It's tougher than you might think to be a $2.8 trillion company. Apple (AAPL 0.02%) faces a more challenging task to continue the success of its past the bigger it gets.

The tech giant announced its fiscal 2024 second-quarter results on Thursday. One thing was evident from this update: Apple has a problem-- and investors should love it.

Apple's $162 billion problem

Why would anyone be pleased that a company they've invested in is facing problems? Some problems are good ones to have.

That's the story with Apple. The iPhone maker has too much cash on its hands. As of March 30, 2024, Apple's cash, cash equivalents, and marketable securities totaled $162.3 billion. To put that number into perspective, it's greater than the market cap of 450 members of the S&P 500.

This problem is great for investors because of the actions Apple is taking because of its massive cash stockpile. The company plans to transition to a net cash-neutral position over time, where its cash and debt are equal.

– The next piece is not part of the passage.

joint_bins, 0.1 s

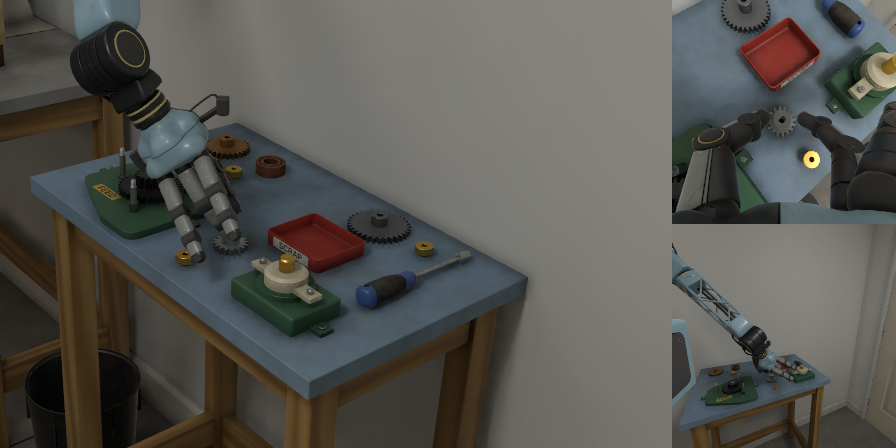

With Apple's total debt at close to $105 billion and quarterly operating cash flow of nearly $23 billion, it has a lot of cash to spend.

Apple announced last week that it's increasing its stock buyback program by a whopping $110 billion. This is the largest share repurchase authorization in the company's history. The more stock Apple buys back, the more its remaining outstanding shares will be worth.

That's not all. Apple is also raising its dividend payout by 4%, its 12 consecutive annual dividend increase. In the six months ending March 30, 2024, the company returned over $7.5 billion to shareholders through dividends.

A few not-so-lovable problems

Apple has a few other problems that aren't so lovable. The biggest is that the company's revenue fell 4% year over year in its fiscal Q2 to $90.8 billion. This decline is the result of contributing problems with several product lines.

iPhone sales sank nearly 10.5% year over year in the latest quarter to $45.9 billion. Around $5 billion of this negative trend was due to replenishment of channel inventory after COVID-related supply disruptions in the prior-year period.

iPad sales fell 16.7% year over year to $5.56 billion. The main culprit behind this decline was that Apple launched its M2 iPad Pro and the iPad 10th generation model last year.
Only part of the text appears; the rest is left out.